Job Title : SRE2

Location : Bengaluru, Karnataka

What you will do :

- Design, write and build tools to improve the reliability, latency, availability and scalability.

- Engender reliability and availability starting with metrics and measurements

- Enable scaling by providing tools, developing training and/or augmenting processes

- Build tools/automate to prevent re-occurrence of problems in mission critical products/services.

- Engages with the development team throughout the life cycle to help develop software for reliability and scale, ensuring minimal refactoring or changes.

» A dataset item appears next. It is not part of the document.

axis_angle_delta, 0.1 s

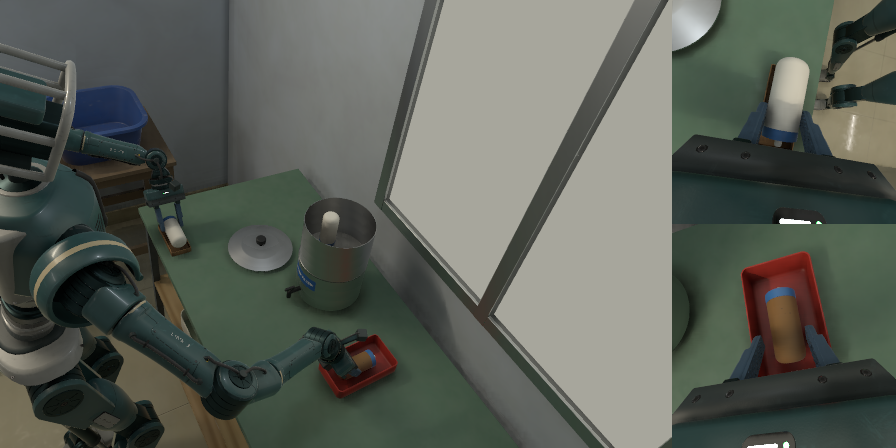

- Dynamically manage workload of the SRE team, drive and deliver on multiple priorities simultaneously

- Provide thought leadership in architecture, design, product features and provide feedback on products built on a variety of platforms

- Design, code, test, and deliver software to automate manual operational work

- Troubleshoot priority incidents, facilitate blameless post-mortems and ensure permanent closure of incidents

- Engage with development team throughout the life cycle to help develop software for reliability and scale, ensuring minimal refactoring or changes

- Identify application patterns and analytics in support of better service level objectives

- Design self-healing and resiliency patterns

- Design automated software and product upgrades, change management, and release management solutions

- Coach or manage teams as applicable

- Participate in the 24x7 support coverage as needed

- Should be self-motivated and willing to work under minimum surveillance

Who you are :

- Bachelor's degree or equivalent experience in an software engineering discipline

- 5 to 7 years of experience.

- Experience in Software development in one or more of the following programming language is must : Python/go,

- Expertise in at least one technology stack designing, coding, testing, and delivering software

- Experience in Distributed computing.

- Strong experience in designing and building highly available high-volume messaging infrastructure with Apache Kafka on AWS and On-prem (e.g. stretch cluster, active/active or active/passive) using Mirror Maker or other replication tools.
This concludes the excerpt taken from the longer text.